For congressional Democrats, the road map to legislative success was relatively clear. The Senate approved a $3.5 trillion budget resolution this week with unanimous support from the Democratic conference. Once the Democratic-led House returns to work and dose the same, members can move forward with working out an ambitious intra-party compromise.
This morning, however, we learned of an unexpected wrinkle that may affect the plan. NBC News reported:
Nine House Democrats are warning Speaker Nancy Pelosi, D-Calif., that they won't vote for a budget resolution until the House passes the bipartisan infrastructure bill advanced by the Senate this week.... The letter, dated Thursday, was led by Rep. Josh Gottheimer, D-N.J., the co-chair of the bipartisan Problem Solvers Caucus.
The New Jersey Democrat was joined by Reps. Carolyn Bourdeaux (D-Ga.), Filemon Vela (D-Texas), Jared Golden (D-Maine), Henry Cueller (D-Texas), Vicente Gonzales (D-Texas), Ed Case (D-Hawaii), Jim Costa (D-Calif.), and Kurt Schrader (D-Ore.).
To put it mildly, these moderate House Dems have a plan that is ... flawed.
The process envisioned by House Democratic leaders and the vast majority of progressive members has been unchanged from the outset. The chamber will tackle the $3.5 trillion measure, and once it passes, the House can then approve the Senate's bipartisan infrastructure legislation, sending both parts of the two-track package to the White House for President Biden's signature.
The nine moderates are demanding to move things around: vote on the Senate's bipartisan infrastructure bill first, and then they'll consider the rest of the party's plans. Maybe. If they feel like it.
If Democratic leaders fail to satisfy these nine moderates -- representing roughly 4% of the House Democratic conference -- they'll derail the budget resolution and the entire White House agenda will collapse because nine members couldn't bring themselves to support a budget resolution that even Sens. Joe Manchin (D-W.Va.) and Kyrsten Sinema (D-Ariz.) endorsed.
Or put another way, progressive Dems won't support the bipartisan infrastructure legislation until the reconciliation bill passes, and moderate Dems won't let the fight over reconciliation even begin until the bipartisan infrastructure legislation gets a vote.

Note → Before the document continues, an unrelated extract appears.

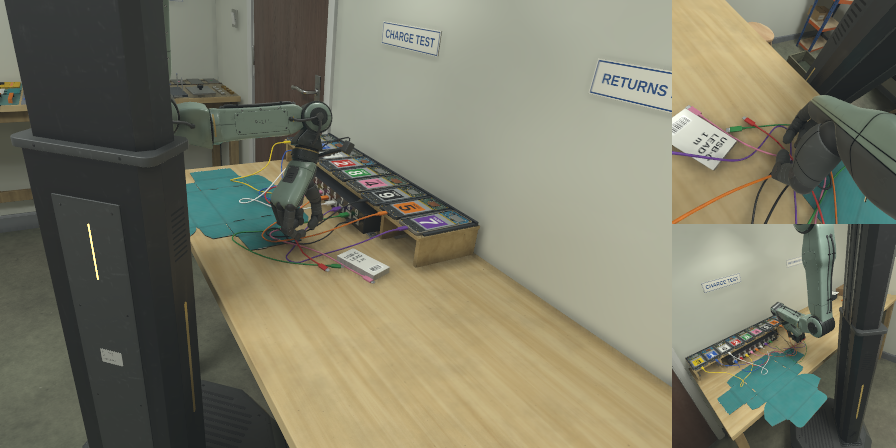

There's a tactical problem the moderates may not fully appreciate. Let's say Pelosi, left in a tough spot, caves to the centrists' demands and brings the Senate's bipartisan infrastructure bill to the floor, just as they're insisting. I don't think this is likely, but just for the sake of conversation, let's say this happens. Would the legislation pass?
Almost certainly not. The vast majority of House Republicans would oppose it, because they don't like the bill anyway, and the vast majority of House Democrats would also oppose it, because they want to keep it on the shelf while negotiations continue on the larger and more ambitious bill. Indeed, House progressives have the leverage right now, and they wouldn't give it up just to make nine centrists happy.
In other words, these nine moderates are effectively asking their own party colleagues, "Let us have the Senate bill, and while you're at it, also give us the power to undermine the rest of Biden's popular domestic agenda."
Why would the other 211 House Democrats go along with this? They wouldn't.
This is precisely what many progressive members were worried about, which is precisely why the moderate members' plan will not work. The legislative arithmetic is unavoidable: the moderates need the progressives' votes, and progressives have no incentive to go along.
Complicating matters, this nine-member faction has left itself on an unstable branch. These centrists can swallow their pride now and walk back their threat, since it's based on a demand that won't be met, or they can follow through, kill Biden's domestic agenda, invite primary rivals, and destroy their party's chances in the next round of elections.
I realize that these moderates really want to pass the Senate's bipartisan plan. The White House and Democratic leaders want that too. But there's one sure-fire way to guarantee its passage, and that's to approve the party's budget resolution and get to work on a reconciliation package.
If the moderates follow through on their threats, they'll end up defeating the bill they want to pass. The sooner they realize this, the better it will be for everyone.